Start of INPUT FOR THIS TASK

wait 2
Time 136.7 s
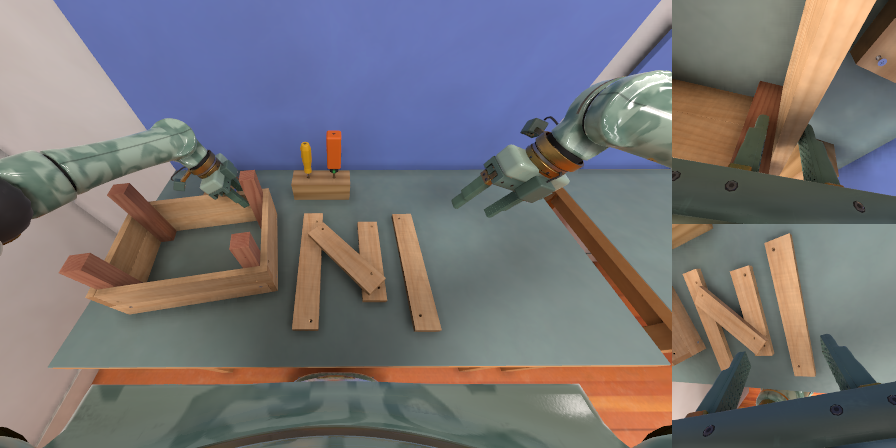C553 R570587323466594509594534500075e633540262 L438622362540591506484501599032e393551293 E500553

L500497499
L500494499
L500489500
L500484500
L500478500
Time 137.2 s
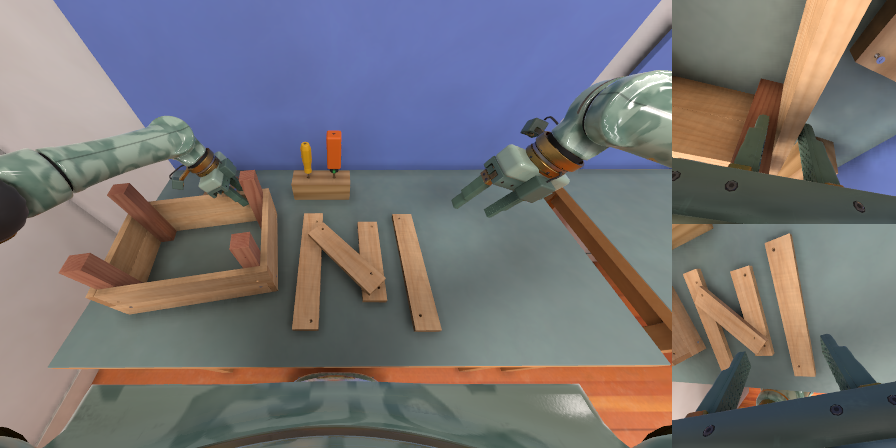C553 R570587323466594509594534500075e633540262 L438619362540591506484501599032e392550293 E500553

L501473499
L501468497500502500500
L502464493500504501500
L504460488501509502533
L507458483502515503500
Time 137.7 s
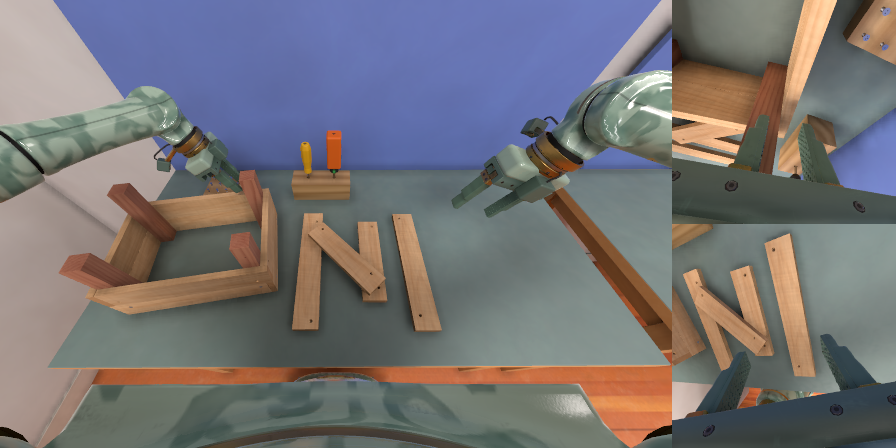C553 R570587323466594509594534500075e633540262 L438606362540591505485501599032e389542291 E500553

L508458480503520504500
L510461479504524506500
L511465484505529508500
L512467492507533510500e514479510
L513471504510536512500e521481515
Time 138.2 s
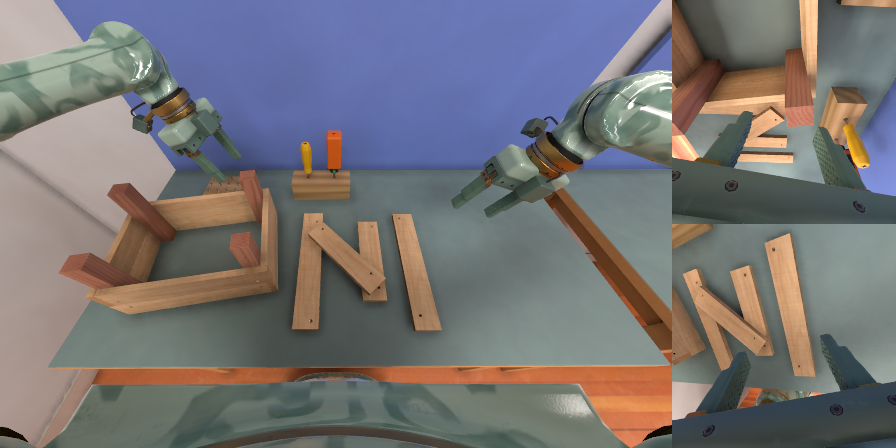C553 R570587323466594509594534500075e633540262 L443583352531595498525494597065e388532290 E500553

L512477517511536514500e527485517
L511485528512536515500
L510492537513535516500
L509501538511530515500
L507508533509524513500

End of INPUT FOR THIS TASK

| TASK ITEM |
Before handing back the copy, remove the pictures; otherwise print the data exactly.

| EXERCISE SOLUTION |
wait 2
Time 136.7 s
C553 R570587323466594509594534500075e633540262 L438622362540591506484501599032e393551293 E500553

L500497499
L500494499
L500489500
L500484500
L500478500
Time 137.2 s
C553 R570587323466594509594534500075e633540262 L438619362540591506484501599032e392550293 E500553

L501473499
L501468497500502500500
L502464493500504501500
L504460488501509502533
L507458483502515503500
Time 137.7 s
C553 R570587323466594509594534500075e633540262 L438606362540591505485501599032e389542291 E500553

L508458480503520504500
L510461479504524506500
L511465484505529508500
L512467492507533510500e514479510
L513471504510536512500e521481515
Time 138.2 s
C553 R570587323466594509594534500075e633540262 L443583352531595498525494597065e388532290 E500553

L512477517511536514500e527485517
L511485528512536515500
L510492537513535516500
L509501538511530515500
L507508533509524513500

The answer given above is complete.